Home upkeep shouldn’t reduce compensation
The goal of “fair financial compensation for loss” is simple when you can point your finger at specific dollars and cents losses such as receipts for chiropractic sessions or time missed from an hourly wage job.
The goal is not so simple when there is nothing specific you can point your finger at. How, for example, do you come up with fair compensation for injuries that reduce the ability to perform domestic, household tasks? If a housekeeper was hired, you can easily add up the invoices, but what if family and extended family picked up the slack without pay?
A couple months ago, I described a recent court decision that affirms that this type of loss must be compensated just like any other. In that decision, $70,000.00 was awarded for the injury victim’s past as well as future loss of ability to do domestic work in her own home, even though family and extended family members had picked up the slack and she had not spent any money to hire replacement services.
A more recent case, this time coming from the highest level of court in this province (Court of Appeal), provides another example of complexity when considering compensation for loss. In this case, Reynolds v. M. Sanghera & Sons Trucking Ltd., 2015 BCCA 232, Mr. Reynolds had lost the capacity to perform home renovations and landscaping work.
This loss is a little bit different from a loss of housekeeping capacity because domestic tasks do not result in any change, over time, in the property itself. By comparison, home renovations and landscaping work result in an improved property.
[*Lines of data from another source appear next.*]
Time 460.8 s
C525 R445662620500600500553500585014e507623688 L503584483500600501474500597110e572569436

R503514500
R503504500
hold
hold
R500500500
The defending insurance company pointed to that difference when coming up with an argument that was successful at the trial level, but failed at the Court of Appeal. They argued that, since his wife was an equal owner of the home and the renovations and installation of an irrigation system in the yard would improve the value of home, compensation for this loss should be reduced by fifty percent.
The Court of Appeal agreed that home and yard work can improve the value of a property but disagreed that this improvement should result in a reduction of compensation. The Court noted the reality that all home owners would agree with: “…such maintenance and improvement work is often undertaking not as a capital investment, but as part of making and maintaining a home…”. In conclusion, the Court of Appeal decided: “The value of this lost benefit should not be discounted just because it is possible that Mr. Reynolds’ spouse may also receive an increase in the value of her interest in the property”.
These are examples of where complex issues of injury compensation have been resolved by court decisions that will assist other injury victims to achieve fair compensation without the need for a trial. The reality is that the vast majority of injury claims settle with the “writing being on the wall” of what the court is likely to do available with case law research.